Briana is from Baxley, a tiny town of 4,400 people that sits two hours west of Savannah. When she arrived at UGA in 2017, she had to start from scratch making new friends.

The Miss UGA title expanded her network and introduced her to people across campus and the state. She represented UGA at fundraisers, judged pageants, and judged a lot of talent shows.

“It was a lot of fun and a lot of traveling,” she said. “I feel like I’m more connected to the university because of the title—the people it allowed me to meet and relationships it allowed me to form.”

Not everyone has a pageant experience that connects them to campus, and Briana wanted to find another way for students from rural towns to make connections. In fall 2019, she started RISE, Rural students Igniting Success in Education. The transition from a rural town to a large university isn’t easy, said Briana, and she doesn’t want any students to feel isolated.

“Coming to campus, I didn’t know anybody,” she said. “There were a few people from my hometown, but I never really saw them. When you go to a big school, you don’t have people to introduce you to others.”

She wanted rural students to have an easy way to get to know other students or just learn the campus culture.

The structure of RISE is based partly on Briana’s experience at UGA. On the bus, she didn’t have any friends to wave to. In classes, the culture is to skip a seat between the next student. At the dining commons, it’s not common to go up to someone and ask to sit at a table.

“It was hard to find where my place was,” she said.

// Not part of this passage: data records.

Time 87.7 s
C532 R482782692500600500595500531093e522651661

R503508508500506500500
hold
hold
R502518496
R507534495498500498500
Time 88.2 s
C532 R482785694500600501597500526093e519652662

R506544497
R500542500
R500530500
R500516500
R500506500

RISE has had a few group meetings and has a group text of more than 80 students. Briana wants to expand the organization to start a letter-writing campaign to encourage rural students to attend the University of Georgia. She envisions a future ambassadorship program and visits to rural high schools to talk about applying to college, taking the SAT and ACT, how to apply for scholarships, and what life is like at UGA. Then, when rural students come to campus, the group aims to help with student retention, connecting them to resources like the Honors Program, the Tate Society, the ALL Georgia Program, and internships.

She wants to create a community for rural students.

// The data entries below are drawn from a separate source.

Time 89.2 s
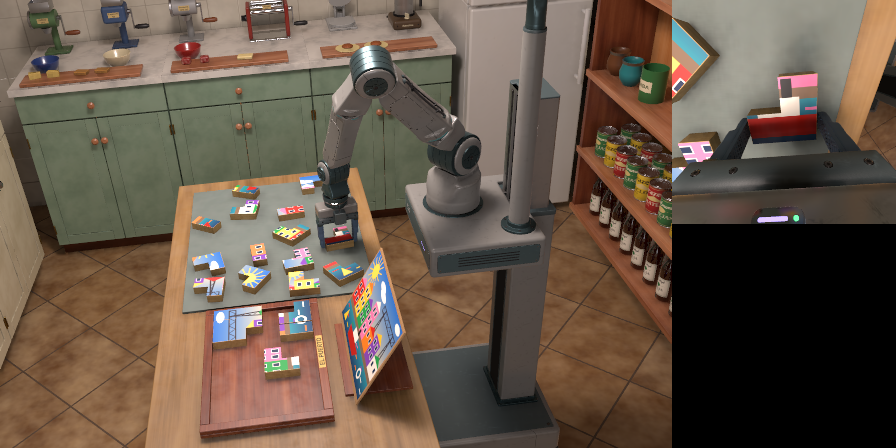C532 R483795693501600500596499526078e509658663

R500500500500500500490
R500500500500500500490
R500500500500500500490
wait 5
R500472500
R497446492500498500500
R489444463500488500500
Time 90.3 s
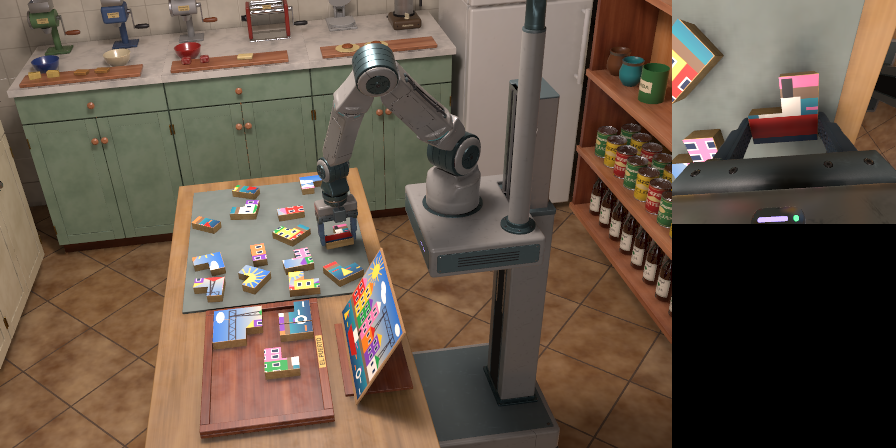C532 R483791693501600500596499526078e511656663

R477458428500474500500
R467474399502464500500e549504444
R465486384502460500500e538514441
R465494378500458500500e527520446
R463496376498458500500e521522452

“What keeps me going is, whenever RISE has tables at events, I meet another rural student who has had a hard time transitioning and wants to be a part of RISE.”

Miss UGA

Briana did a few pageants when she was little. Then, after a mock interview during her senior year of high school, her guidance counselor encouraged her to consider pageants—especially in the Miss Georgia circuit.

She cringes when she recounts her sparkly pink dress and “worst walk in the world” at her high school pageant.

Needless to say, she didn’t make the top 10.

She put in more work, and at the Miss Altamaha Scholarship Pageant, she was named first runner-up. Her next pageant was Miss UGA, which she won.

Briana genuinely likes being on stage and likes the evening gowns. She even likes the interview portion. “I oddly like answering questions,” she said.

Health promotion

Briana is a health promotion major. She struggled with an eating disorder while doing pageants. Her dad has high blood pressure, and her grandfather died of lung cancer.

“I saw how important health was, not only for me personally, but also for the people close to me,” she said. “I want to learn more about this to learn how to help other people be healthy.

“Your education affects how much money you’re going to make. The amount of money you make affects your health in the long run. People who are impoverished are more likely to be sick.”

Her interest is how “African American students get into college, and stay in college, which will improve their economic status, and improving economic status will improve their health in the long run,” she said.

She’s currently conducting research with Darris Means, an associate professor in the Mary Frances Early College of Education, and working on an intervention to help rural high school students get into college.

For Briana, going to college was a way to challenge herself.

“I wanted to go to a bigger place and be exposed to new people, new ideas, new cultures, new backgrounds,” she said. “You don’t grow unless you’re challenged. You can be comfortable, but there’s no growth in that. I have grown so much from sticking the challenge out.”